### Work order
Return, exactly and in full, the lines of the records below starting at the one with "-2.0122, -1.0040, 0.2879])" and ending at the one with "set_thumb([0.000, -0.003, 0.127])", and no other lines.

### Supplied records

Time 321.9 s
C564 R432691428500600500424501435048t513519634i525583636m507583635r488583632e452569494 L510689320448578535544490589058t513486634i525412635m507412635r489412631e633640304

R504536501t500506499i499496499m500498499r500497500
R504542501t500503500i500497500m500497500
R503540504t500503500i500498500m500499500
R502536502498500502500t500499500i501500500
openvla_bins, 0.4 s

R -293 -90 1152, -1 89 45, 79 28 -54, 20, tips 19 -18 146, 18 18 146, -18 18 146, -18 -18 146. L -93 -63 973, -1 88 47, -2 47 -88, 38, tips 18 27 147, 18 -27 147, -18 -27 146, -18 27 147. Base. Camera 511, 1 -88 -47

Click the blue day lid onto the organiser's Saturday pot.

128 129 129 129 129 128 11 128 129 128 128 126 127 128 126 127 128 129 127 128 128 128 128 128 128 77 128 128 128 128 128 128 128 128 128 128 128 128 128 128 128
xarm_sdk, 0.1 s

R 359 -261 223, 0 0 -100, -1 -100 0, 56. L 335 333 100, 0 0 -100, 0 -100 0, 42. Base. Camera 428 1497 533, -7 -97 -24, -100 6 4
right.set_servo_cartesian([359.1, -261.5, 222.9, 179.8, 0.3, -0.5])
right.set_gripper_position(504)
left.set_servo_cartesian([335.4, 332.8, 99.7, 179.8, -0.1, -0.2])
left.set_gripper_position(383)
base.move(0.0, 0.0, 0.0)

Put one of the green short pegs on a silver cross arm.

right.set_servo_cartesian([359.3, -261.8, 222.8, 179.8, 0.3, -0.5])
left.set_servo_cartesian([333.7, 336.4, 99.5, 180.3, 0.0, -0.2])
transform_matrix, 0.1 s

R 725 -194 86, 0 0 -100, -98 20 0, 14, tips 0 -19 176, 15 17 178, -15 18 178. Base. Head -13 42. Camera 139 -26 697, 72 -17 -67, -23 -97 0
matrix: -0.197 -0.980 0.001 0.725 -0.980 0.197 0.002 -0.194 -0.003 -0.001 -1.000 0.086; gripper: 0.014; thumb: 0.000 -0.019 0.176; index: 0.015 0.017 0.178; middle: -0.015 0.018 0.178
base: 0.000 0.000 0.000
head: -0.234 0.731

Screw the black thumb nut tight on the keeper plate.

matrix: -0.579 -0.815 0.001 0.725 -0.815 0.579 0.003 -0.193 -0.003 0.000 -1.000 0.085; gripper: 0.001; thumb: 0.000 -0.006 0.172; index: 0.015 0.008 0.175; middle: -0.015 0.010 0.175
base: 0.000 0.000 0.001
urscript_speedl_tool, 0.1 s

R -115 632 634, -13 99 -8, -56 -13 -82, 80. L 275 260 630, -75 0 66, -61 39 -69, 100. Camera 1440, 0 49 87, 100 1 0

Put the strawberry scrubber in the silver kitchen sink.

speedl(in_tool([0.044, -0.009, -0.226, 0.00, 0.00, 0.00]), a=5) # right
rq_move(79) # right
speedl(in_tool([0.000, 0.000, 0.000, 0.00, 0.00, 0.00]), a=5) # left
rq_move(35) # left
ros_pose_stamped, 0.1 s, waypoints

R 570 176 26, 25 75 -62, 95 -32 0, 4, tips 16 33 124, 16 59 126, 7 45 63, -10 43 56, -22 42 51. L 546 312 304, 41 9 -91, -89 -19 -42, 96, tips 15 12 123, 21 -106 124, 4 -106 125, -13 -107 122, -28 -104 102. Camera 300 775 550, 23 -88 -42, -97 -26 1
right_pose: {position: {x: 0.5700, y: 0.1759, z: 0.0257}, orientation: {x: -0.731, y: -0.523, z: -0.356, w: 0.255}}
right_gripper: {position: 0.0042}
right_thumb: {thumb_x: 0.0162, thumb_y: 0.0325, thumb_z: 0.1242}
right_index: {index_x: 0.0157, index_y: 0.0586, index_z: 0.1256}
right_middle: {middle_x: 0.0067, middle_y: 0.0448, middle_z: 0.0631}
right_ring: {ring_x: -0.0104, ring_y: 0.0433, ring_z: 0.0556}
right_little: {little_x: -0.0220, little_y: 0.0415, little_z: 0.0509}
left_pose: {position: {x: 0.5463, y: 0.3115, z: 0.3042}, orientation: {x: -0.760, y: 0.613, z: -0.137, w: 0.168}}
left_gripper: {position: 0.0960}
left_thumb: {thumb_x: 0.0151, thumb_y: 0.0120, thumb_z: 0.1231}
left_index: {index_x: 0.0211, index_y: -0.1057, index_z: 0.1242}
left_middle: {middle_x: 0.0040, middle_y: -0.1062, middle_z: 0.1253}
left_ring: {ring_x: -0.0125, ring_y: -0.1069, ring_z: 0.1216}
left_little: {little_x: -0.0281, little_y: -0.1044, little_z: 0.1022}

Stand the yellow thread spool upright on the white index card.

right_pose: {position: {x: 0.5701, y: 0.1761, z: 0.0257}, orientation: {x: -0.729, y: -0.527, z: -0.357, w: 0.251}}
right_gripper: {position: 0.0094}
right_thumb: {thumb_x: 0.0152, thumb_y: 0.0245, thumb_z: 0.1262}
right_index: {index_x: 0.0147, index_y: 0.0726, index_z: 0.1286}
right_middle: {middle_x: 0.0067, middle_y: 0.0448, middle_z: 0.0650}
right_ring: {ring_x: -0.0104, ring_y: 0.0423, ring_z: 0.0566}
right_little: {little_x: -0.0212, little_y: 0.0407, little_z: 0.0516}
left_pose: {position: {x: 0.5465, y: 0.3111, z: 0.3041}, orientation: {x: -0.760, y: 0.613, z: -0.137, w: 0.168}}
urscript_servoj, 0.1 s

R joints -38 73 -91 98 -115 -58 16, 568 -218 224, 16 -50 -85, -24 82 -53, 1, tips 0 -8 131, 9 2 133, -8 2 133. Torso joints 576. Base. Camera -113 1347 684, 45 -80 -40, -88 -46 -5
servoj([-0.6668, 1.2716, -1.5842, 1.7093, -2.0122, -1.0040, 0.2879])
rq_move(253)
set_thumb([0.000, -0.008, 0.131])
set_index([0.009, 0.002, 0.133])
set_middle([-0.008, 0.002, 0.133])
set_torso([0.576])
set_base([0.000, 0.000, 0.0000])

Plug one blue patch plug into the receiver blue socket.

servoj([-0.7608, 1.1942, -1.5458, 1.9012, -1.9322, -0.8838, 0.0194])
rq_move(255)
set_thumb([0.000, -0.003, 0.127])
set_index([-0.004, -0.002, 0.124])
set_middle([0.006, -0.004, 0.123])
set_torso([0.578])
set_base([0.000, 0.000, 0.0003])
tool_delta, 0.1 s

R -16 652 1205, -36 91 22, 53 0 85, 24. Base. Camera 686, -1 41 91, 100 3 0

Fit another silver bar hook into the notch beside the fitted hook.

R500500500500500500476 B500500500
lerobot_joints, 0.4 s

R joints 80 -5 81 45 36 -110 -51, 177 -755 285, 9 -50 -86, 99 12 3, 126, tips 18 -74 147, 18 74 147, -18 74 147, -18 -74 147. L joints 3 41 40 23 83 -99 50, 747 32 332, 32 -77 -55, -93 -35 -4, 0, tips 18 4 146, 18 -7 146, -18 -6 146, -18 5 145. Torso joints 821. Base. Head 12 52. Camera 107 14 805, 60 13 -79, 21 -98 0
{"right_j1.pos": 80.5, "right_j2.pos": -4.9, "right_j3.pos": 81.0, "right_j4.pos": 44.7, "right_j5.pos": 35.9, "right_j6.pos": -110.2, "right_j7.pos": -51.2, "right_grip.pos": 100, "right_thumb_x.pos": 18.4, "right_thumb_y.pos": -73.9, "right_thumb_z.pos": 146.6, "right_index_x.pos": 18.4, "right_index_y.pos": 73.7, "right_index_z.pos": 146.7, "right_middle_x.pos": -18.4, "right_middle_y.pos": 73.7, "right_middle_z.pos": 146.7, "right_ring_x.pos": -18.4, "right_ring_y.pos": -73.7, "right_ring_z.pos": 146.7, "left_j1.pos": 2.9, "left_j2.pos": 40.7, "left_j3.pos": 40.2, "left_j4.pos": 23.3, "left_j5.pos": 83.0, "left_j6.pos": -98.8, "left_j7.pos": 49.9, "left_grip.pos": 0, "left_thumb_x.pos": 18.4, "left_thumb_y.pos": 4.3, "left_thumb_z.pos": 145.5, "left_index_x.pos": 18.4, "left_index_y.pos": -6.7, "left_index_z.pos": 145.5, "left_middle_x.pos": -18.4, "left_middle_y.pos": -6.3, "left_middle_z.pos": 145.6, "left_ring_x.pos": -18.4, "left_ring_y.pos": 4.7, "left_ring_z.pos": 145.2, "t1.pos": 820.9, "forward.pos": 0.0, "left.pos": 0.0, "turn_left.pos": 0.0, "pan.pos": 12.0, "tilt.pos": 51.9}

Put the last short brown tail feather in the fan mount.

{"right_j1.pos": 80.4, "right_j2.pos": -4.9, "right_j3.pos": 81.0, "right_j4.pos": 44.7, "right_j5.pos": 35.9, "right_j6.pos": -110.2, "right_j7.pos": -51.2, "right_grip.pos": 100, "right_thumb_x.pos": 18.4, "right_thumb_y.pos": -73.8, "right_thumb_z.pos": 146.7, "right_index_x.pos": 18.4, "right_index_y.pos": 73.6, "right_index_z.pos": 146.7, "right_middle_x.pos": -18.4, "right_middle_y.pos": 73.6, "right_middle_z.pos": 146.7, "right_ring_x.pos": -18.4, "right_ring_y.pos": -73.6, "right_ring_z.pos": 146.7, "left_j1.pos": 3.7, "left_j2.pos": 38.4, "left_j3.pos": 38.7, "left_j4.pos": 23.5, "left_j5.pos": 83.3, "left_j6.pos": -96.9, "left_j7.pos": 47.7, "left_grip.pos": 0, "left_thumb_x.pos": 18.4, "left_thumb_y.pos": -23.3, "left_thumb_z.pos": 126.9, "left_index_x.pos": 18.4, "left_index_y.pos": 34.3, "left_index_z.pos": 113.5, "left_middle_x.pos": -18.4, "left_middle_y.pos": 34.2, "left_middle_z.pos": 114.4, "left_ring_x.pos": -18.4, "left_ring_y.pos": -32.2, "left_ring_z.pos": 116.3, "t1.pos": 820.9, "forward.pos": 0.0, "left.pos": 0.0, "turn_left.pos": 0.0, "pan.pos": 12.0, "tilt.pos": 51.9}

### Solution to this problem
servoj([-0.6668, 1.2716, -1.5842, 1.7093, -2.0122, -1.0040, 0.2879])
rq_move(253)
set_thumb([0.000, -0.008, 0.131])
set_index([0.009, 0.002, 0.133])
set_middle([-0.008, 0.002, 0.133])
set_torso([0.576])
set_base([0.000, 0.000, 0.0000])

Plug one blue patch plug into the receiver blue socket.

servoj([-0.7608, 1.1942, -1.5458, 1.9012, -1.9322, -0.8838, 0.0194])
rq_move(255)
set_thumb([0.000, -0.003, 0.127])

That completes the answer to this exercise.